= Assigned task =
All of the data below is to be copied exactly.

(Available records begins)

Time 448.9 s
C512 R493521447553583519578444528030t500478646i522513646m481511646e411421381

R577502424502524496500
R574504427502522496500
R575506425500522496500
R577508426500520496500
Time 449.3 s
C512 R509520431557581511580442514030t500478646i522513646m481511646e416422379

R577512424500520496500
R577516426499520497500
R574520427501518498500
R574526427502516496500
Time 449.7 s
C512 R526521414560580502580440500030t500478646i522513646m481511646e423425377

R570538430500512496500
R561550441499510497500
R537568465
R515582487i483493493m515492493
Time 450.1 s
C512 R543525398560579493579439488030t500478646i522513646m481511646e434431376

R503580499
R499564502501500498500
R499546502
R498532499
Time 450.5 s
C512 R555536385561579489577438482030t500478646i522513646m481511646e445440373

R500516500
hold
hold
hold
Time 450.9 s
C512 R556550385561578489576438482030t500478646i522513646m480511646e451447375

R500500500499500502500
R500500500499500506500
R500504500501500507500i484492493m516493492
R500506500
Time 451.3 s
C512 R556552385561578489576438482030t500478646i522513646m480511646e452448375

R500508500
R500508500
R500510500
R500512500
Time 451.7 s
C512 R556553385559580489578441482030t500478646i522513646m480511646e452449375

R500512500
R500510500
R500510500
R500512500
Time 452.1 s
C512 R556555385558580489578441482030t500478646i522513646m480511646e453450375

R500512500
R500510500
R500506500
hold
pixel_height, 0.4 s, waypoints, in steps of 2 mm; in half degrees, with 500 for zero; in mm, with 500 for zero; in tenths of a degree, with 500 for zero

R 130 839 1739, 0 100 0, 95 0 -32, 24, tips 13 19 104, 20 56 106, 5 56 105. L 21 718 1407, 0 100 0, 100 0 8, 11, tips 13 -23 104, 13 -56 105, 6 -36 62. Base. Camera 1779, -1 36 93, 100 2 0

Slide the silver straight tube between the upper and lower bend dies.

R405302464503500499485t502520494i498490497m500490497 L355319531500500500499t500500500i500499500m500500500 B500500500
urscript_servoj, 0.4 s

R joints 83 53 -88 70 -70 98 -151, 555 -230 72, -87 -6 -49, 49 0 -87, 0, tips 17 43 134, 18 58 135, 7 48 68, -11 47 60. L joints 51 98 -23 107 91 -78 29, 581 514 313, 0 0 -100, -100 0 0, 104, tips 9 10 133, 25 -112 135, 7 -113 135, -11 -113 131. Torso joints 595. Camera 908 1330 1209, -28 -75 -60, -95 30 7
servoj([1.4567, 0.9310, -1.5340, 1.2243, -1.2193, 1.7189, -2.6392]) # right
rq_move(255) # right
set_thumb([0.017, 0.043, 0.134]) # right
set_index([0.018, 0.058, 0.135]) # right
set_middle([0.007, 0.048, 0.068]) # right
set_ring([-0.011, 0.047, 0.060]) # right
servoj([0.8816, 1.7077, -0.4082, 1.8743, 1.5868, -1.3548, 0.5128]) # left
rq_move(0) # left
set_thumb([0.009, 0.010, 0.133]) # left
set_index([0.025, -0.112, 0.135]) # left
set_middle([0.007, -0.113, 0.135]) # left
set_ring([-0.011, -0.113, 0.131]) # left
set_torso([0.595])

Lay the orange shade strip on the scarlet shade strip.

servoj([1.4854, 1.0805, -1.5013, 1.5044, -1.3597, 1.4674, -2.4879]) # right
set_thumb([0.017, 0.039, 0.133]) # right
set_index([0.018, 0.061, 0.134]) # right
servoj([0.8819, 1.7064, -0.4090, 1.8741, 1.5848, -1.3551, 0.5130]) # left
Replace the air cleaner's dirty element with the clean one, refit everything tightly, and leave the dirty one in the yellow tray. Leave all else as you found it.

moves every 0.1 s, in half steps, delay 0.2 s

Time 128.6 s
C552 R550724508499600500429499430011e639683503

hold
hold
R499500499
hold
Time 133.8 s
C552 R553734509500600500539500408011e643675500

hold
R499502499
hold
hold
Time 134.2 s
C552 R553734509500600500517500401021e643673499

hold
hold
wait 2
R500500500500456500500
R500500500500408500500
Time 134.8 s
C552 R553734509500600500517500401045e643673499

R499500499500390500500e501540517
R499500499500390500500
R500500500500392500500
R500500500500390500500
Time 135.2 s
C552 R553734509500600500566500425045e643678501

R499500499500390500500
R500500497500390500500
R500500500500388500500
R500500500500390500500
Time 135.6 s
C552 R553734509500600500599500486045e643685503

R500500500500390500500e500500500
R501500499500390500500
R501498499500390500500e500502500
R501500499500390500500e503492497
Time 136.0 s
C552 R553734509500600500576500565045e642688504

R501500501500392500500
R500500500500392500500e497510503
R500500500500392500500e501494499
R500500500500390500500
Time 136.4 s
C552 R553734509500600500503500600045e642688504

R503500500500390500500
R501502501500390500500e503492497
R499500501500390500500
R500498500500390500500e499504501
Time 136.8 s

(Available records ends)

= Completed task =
Time 448.9 s
C512 R493521447553583519578444528030t500478646i522513646m481511646e411421381

R577502424502524496500
R574504427502522496500
R575506425500522496500
R577508426500520496500
Time 449.3 s
C512 R509520431557581511580442514030t500478646i522513646m481511646e416422379

R577512424500520496500
R577516426499520497500
R574520427501518498500
R574526427502516496500
Time 449.7 s
C512 R526521414560580502580440500030t500478646i522513646m481511646e423425377

R570538430500512496500
R561550441499510497500
R537568465
R515582487i483493493m515492493
Time 450.1 s
C512 R543525398560579493579439488030t500478646i522513646m481511646e434431376

R503580499
R499564502501500498500
R499546502
R498532499
Time 450.5 s
C512 R555536385561579489577438482030t500478646i522513646m481511646e445440373

R500516500
hold
hold
hold
Time 450.9 s
C512 R556550385561578489576438482030t500478646i522513646m480511646e451447375

R500500500499500502500
R500500500499500506500
R500504500501500507500i484492493m516493492
R500506500
Time 451.3 s
C512 R556552385561578489576438482030t500478646i522513646m480511646e452448375

R500508500
R500508500
R500510500
R500512500
Time 451.7 s
C512 R556553385559580489578441482030t500478646i522513646m480511646e452449375

R500512500
R500510500
R500510500
R500512500
Time 452.1 s
C512 R556555385558580489578441482030t500478646i522513646m480511646e453450375

R500512500
R500510500
R500506500
hold
pixel_height, 0.4 s, waypoints, in steps of 2 mm; in half degrees, with 500 for zero; in mm, with 500 for zero; in tenths of a degree, with 500 for zero

R 130 839 1739, 0 100 0, 95 0 -32, 24, tips 13 19 104, 20 56 106, 5 56 105. L 21 718 1407, 0 100 0, 100 0 8, 11, tips 13 -23 104, 13 -56 105, 6 -36 62. Base. Camera 1779, -1 36 93, 100 2 0

Slide the silver straight tube between the upper and lower bend dies.

R405302464503500499485t502520494i498490497m500490497 L355319531500500500499t500500500i500499500m500500500 B500500500
urscript_servoj, 0.4 s

R joints 83 53 -88 70 -70 98 -151, 555 -230 72, -87 -6 -49, 49 0 -87, 0, tips 17 43 134, 18 58 135, 7 48 68, -11 47 60. L joints 51 98 -23 107 91 -78 29, 581 514 313, 0 0 -100, -100 0 0, 104, tips 9 10 133, 25 -112 135, 7 -113 135, -11 -113 131. Torso joints 595. Camera 908 1330 1209, -28 -75 -60, -95 30 7
servoj([1.4567, 0.9310, -1.5340, 1.2243, -1.2193, 1.7189, -2.6392]) # right
rq_move(255) # right
set_thumb([0.017, 0.043, 0.134]) # right
set_index([0.018, 0.058, 0.135]) # right
set_middle([0.007, 0.048, 0.068]) # right
set_ring([-0.011, 0.047, 0.060]) # right
servoj([0.8816, 1.7077, -0.4082, 1.8743, 1.5868, -1.3548, 0.5128]) # left
rq_move(0) # left
set_thumb([0.009, 0.010, 0.133]) # left
set_index([0.025, -0.112, 0.135]) # left
set_middle([0.007, -0.113, 0.135]) # left
set_ring([-0.011, -0.113, 0.131]) # left
set_torso([0.595])

Lay the orange shade strip on the scarlet shade strip.

servoj([1.4854, 1.0805, -1.5013, 1.5044, -1.3597, 1.4674, -2.4879]) # right
set_thumb([0.017, 0.039, 0.133]) # right
set_index([0.018, 0.061, 0.134]) # right
servoj([0.8819, 1.7064, -0.4090, 1.8741, 1.5848, -1.3551, 0.5130]) # left
Replace the air cleaner's dirty element with the clean one, refit everything tightly, and leave the dirty one in the yellow tray. Leave all else as you found it.

moves every 0.1 s, in half steps, delay 0.2 s

Time 128.6 s
C552 R550724508499600500429499430011e639683503

hold
hold
R499500499
hold
Time 133.8 s
C552 R553734509500600500539500408011e643675500

hold
R499502499
hold
hold
Time 134.2 s
C552 R553734509500600500517500401021e643673499

hold
hold
wait 2
R500500500500456500500
R500500500500408500500
Time 134.8 s
C552 R553734509500600500517500401045e643673499

R499500499500390500500e501540517
R499500499500390500500
R500500500500392500500
R500500500500390500500
Time 135.2 s
C552 R553734509500600500566500425045e643678501

R499500499500390500500
R500500497500390500500
R500500500500388500500
R500500500500390500500
Time 135.6 s
C552 R553734509500600500599500486045e643685503

R500500500500390500500e500500500
R501500499500390500500
R501498499500390500500e500502500
R501500499500390500500e503492497
Time 136.0 s
C552 R553734509500600500576500565045e642688504

R501500501500392500500
R500500500500392500500e497510503
R500500500500392500500e501494499
R500500500500390500500
Time 136.4 s
C552 R553734509500600500503500600045e642688504

R503500500500390500500
R501502501500390500500e503492497
R499500501500390500500
R500498500500390500500e499504501
Time 136.8 s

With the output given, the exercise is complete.